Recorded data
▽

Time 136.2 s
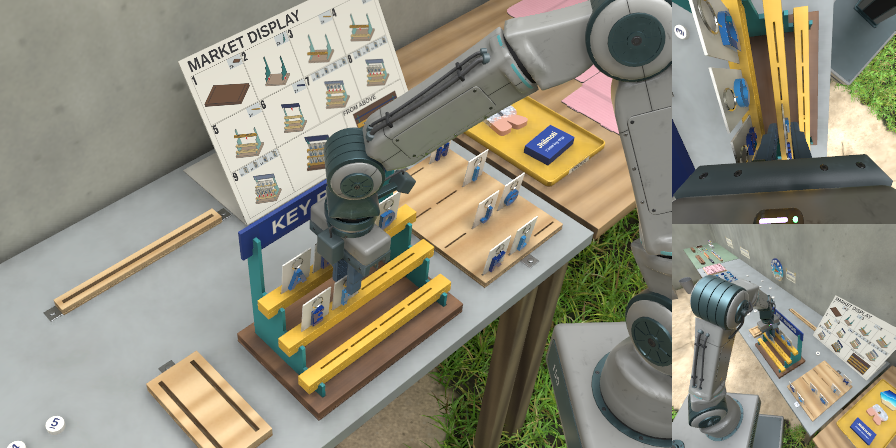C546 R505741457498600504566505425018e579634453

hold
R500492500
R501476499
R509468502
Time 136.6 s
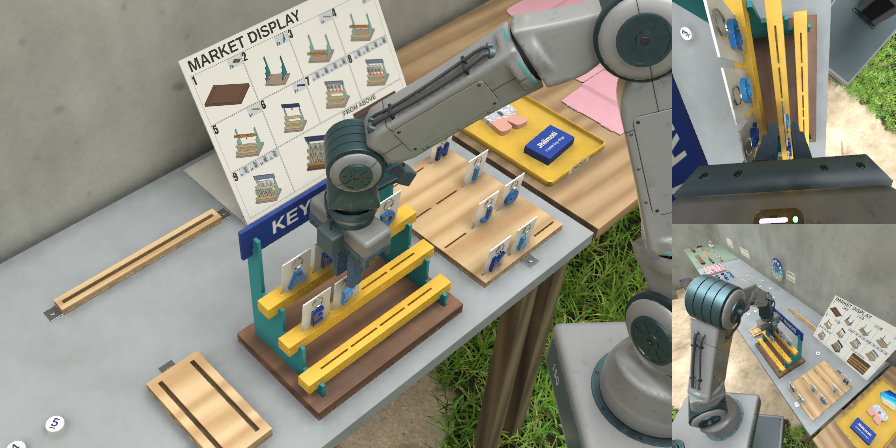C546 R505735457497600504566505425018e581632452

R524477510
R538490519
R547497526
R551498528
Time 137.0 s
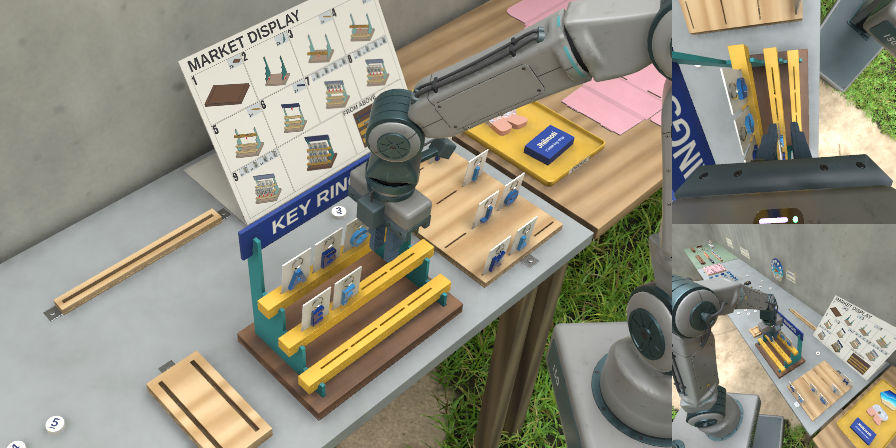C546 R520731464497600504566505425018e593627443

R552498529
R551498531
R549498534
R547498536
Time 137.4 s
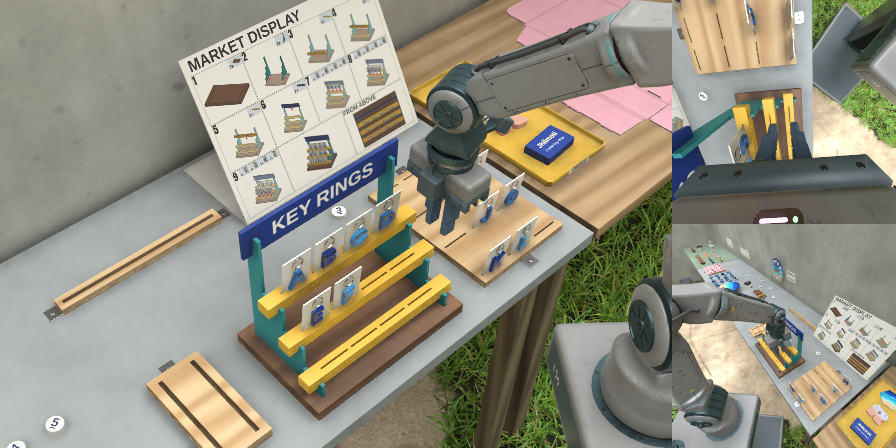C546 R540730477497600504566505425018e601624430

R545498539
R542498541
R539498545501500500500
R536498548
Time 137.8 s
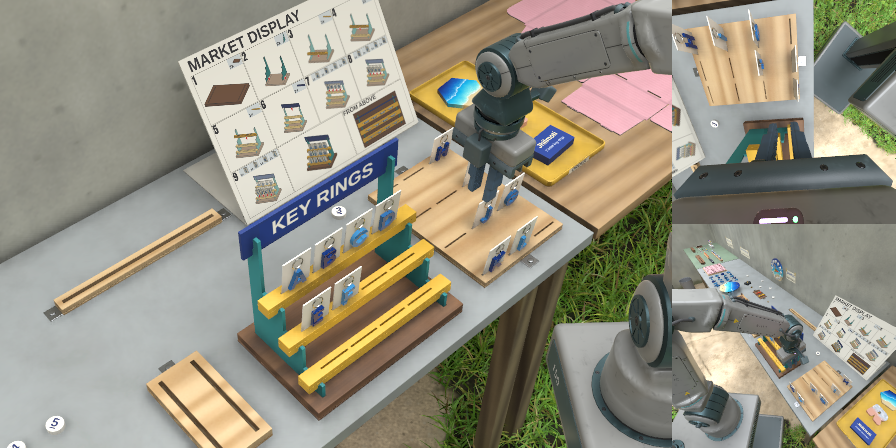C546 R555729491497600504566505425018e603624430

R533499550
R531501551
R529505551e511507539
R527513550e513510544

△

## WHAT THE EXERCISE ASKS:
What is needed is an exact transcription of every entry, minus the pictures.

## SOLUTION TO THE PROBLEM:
Time 136.2 s
C546 R505741457498600504566505425018e579634453

hold
R500492500
R501476499
R509468502
Time 136.6 s
C546 R505735457497600504566505425018e581632452

R524477510
R538490519
R547497526
R551498528
Time 137.0 s
C546 R520731464497600504566505425018e593627443

R552498529
R551498531
R549498534
R547498536
Time 137.4 s
C546 R540730477497600504566505425018e601624430

R545498539
R542498541
R539498545501500500500
R536498548
Time 137.8 s
C546 R555729491497600504566505425018e603624430

R533499550
R531501551
R529505551e511507539
R527513550e513510544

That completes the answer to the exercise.